Adds two grids a and b together (i.e. amalgamates them) to form a new grid a+b. If any rock types, blocks or connections exist in both grids a and b, the value from b is used, so there are no duplicates. (Technically this is really an ‘operator’ rather than a method.)

Parameters:

  • a, b: t2grid
    The two grids to be added together.

add_block(block)#

Adds a block to the grid. If another block with the same name already exists, it is replaced.

Parameters:

  • block: t2block
    Block to be added to the grid.

add_connection(connection)#

Adds a connection to the grid. If another connection with the same column names already exists, it is replaced.

Parameters:

  • connection: t2connection
    Connection to be added to the grid.

add_rocktype(rock)#

Adds a rock type to the grid. If another rock type with the same name already exists, it is replaced.

Parameters:

  • rock: rocktype
    Rock type to be added to the grid.

block_index(blockname)#

Returns the block index (in the blocklist list) of a specified block name.

Parameters:

  • blockname: string
    Name of the block.

blockmap(geo, index = None)#

Returns a mapping from the block name list of the specified geometry object to the block names in the grid.

Parameters:

  • geo: mulgrid
    Geometry object.
  • index: list (or None)
    Specifies a list of integer indices defining which blocks in the grid to map to. If None, all blocks are mapped to.

calculate_block_centres(geo)#

Calculates geometrical centres of all blocks in the grid, based on the specified geometry object geo.

Parameters:

  • geo: mulgrid
    Geometry object associated with the grid.

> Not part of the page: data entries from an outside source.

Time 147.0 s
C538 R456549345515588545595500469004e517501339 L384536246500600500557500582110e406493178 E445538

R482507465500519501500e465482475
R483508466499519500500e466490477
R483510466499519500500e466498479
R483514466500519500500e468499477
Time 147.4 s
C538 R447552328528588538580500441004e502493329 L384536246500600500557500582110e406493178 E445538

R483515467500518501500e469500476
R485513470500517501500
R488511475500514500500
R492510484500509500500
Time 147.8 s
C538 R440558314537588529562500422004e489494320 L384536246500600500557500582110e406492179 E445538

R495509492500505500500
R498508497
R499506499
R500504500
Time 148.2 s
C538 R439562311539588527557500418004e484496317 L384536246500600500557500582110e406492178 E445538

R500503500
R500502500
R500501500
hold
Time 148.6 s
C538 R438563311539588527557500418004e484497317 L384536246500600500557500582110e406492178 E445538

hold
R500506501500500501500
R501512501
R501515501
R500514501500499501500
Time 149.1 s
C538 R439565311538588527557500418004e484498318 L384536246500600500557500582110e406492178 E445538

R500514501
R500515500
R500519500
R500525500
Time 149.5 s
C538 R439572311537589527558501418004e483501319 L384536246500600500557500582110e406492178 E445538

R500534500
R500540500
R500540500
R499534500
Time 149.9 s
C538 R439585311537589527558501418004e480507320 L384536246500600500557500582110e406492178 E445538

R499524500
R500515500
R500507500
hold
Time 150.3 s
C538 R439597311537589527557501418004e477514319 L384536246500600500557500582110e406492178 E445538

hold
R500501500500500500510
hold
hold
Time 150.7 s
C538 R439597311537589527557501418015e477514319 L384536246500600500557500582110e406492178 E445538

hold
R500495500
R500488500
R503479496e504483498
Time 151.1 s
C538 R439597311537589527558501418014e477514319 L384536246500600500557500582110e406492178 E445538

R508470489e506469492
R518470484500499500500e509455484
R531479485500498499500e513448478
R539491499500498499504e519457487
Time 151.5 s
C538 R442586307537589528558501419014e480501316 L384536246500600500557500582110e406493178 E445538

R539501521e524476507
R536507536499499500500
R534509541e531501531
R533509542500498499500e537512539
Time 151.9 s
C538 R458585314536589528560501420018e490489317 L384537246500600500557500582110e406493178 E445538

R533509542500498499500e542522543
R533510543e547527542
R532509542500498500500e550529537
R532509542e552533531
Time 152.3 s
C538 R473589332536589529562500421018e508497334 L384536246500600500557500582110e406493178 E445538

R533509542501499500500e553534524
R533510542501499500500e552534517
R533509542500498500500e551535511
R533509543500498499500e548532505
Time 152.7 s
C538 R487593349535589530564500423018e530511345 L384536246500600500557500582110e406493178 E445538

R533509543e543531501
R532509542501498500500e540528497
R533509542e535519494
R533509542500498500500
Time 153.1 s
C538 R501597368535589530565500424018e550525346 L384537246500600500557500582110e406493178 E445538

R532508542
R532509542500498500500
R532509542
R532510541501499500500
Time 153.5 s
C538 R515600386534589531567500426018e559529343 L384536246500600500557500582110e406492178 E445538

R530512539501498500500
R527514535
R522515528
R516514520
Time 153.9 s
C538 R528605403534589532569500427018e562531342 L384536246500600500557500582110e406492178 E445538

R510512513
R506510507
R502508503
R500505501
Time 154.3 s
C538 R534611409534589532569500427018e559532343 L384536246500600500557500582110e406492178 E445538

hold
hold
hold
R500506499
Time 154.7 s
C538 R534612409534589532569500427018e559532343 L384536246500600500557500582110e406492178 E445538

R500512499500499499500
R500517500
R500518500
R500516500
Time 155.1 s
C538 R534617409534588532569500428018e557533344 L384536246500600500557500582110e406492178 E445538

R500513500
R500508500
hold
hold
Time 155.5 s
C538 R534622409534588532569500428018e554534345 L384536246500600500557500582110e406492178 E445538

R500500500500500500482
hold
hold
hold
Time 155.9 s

check(fix=False,silent=False)#

Checks a grid for errors and optionally fixes them. Errors checked for are: blocks not connected to any other blocks, and blocks with isolated rocktypes (not shared with any neighbouring blocks). Returns True if no errors were found, and False otherwise. If fix is True, any identified problems will be fixed. If silent is True, there is no printout (only really useful if fix is True).

Blocks not connected to any others are fixed by deleting them. Isolated-rocktype blocks are fixed by assigning them the most popular rocktype of their neighbours. Blocks with large volumes (\(> 10^{20}\) m\(^3\)) are never considered isolated (because they often have a special rocktype, such as an atmosphere one, that their neighbours will never share).

Parameters:

  • fix: Boolean
    Whether to fix any problems identified.
  • silent: Boolean
    Whether to print out feedback or not.

clean_rocktypes()#

Deletes any rock types from the grid which are not assigned to any block.

connection_index(blocknames)#

Returns the connection index (in the connectionlist list) of the connection between a specified pair of block names.

Parameters:

  • blocknames: tuple
    A pair of block names, each of type string.

copy_connection_directions(geo,grid)#

Copies the connection permeability directions for horizontal connections from another grid. It is assumed that both grids have the same column structure, but may have different layer structures.

Parameters:

  • geo: mulgrid
    Geometry object associated with the source grid.
  • grid: t2grid
    The source grid from which the connection permeability directions are to be copied.

delete_block(blockname)#

Deletes a block from the grid. This also deletes any connections involving the specified block.

Parameters:

  • blockname: string
    Name of the block to be deleted from the grid.

delete_connection(connectionname)#

Deletes a connection from the grid.

Parameters:

  • connectionname: tuple (of string)
    Pair of block names identifying the connection to be deleted from the grid.

delete_rocktype(rocktypename)#

Deletes a rock type from the grid.

Parameters:

  • rocktypename: string
    Name of the rock type to be deleted from the grid.

demote_block(blockname)#

Shifts a block (or blocks) to the end of the blocklist. This can be useful for making blocks inactive - by setting their volumes to zero or negative, and then shifting them to the end of the list (to avoid all blocks below them also being treated as inactive).

Parameters:

  • blockname: string or list of strings
    Name(s) of the block(s) to be shifted to the end of the blocklist.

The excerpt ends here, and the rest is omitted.